State and Local Government Statistics at a Crossroads PDF Download

Are you looking for read ebook online? Search for your book and save it on your Kindle device, PC, phones or tablets. Download State and Local Government Statistics at a Crossroads PDF full book. Access full book title State and Local Government Statistics at a Crossroads by National Research Council. Download full books in PDF and EPUB format.

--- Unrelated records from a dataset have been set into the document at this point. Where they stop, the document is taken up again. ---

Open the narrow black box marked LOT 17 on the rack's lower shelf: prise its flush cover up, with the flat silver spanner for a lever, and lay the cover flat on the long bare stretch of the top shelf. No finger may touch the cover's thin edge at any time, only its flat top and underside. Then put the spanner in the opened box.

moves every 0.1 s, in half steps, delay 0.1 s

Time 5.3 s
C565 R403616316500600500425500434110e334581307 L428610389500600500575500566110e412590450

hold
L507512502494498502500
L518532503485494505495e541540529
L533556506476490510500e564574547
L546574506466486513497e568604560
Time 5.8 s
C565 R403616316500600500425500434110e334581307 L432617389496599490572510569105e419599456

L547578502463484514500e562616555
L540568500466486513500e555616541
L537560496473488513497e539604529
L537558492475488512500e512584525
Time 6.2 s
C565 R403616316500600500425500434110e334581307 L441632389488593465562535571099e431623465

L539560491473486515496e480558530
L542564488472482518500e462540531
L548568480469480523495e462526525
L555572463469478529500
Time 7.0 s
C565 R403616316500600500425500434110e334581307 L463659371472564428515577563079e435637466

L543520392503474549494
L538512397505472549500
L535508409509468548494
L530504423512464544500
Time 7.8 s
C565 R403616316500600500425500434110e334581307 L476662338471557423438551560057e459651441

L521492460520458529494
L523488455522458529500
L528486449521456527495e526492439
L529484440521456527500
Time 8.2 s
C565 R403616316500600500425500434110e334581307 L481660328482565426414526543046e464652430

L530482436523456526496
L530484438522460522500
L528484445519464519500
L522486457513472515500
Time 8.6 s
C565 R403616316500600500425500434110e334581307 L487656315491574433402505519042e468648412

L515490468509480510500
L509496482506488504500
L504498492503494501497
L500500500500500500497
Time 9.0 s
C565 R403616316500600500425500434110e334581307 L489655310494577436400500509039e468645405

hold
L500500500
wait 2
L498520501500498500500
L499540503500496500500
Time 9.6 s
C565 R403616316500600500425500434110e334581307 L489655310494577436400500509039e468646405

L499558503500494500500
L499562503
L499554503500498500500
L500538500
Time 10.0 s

State and Local Government Statistics at a Crossroads

State and Local Government Statistics at a Crossroads PDF Author: National Research Council
Publisher: National Academies Press
ISBN: 9780309111362
Category : Social Science
Languages : en
Pages : 188

Book Description
Since the early days of the nation, the federal government has collected information on the revenues, expenditures, and other features of state and local jurisdictions and their operations. Today, these data are collected primarily by the Governments Division of the U.S. Census Bureau, which has conducted a census of governments every 5 years since 1957. The division also manages a program of related annual and quarterly surveys, as well as a comprehensive directory of state and local governments. All of this work is now taking place in an environment of constrained resources, and there have been cutbacks in the availability and dissemination of the data. In this context, State and Local Government Statistics at a Crossroads documents the uses of the state and local data and assesses the quality of the data for those uses. This book provides in-depth consideration of the efficiency of the surveys; the user base; and the timeliness, relevance, and quality of the data series. It also provides valuable background information and analysis and offers suggestions for program improvements. This information will be valuable to policy makers, state and local government workers, government contractors, budget analysts, economists, demographers, and others who rely on these data on government at the state and local levels and have a stake in ensuring that limited resources do not compromise the quality of the data on which they rely.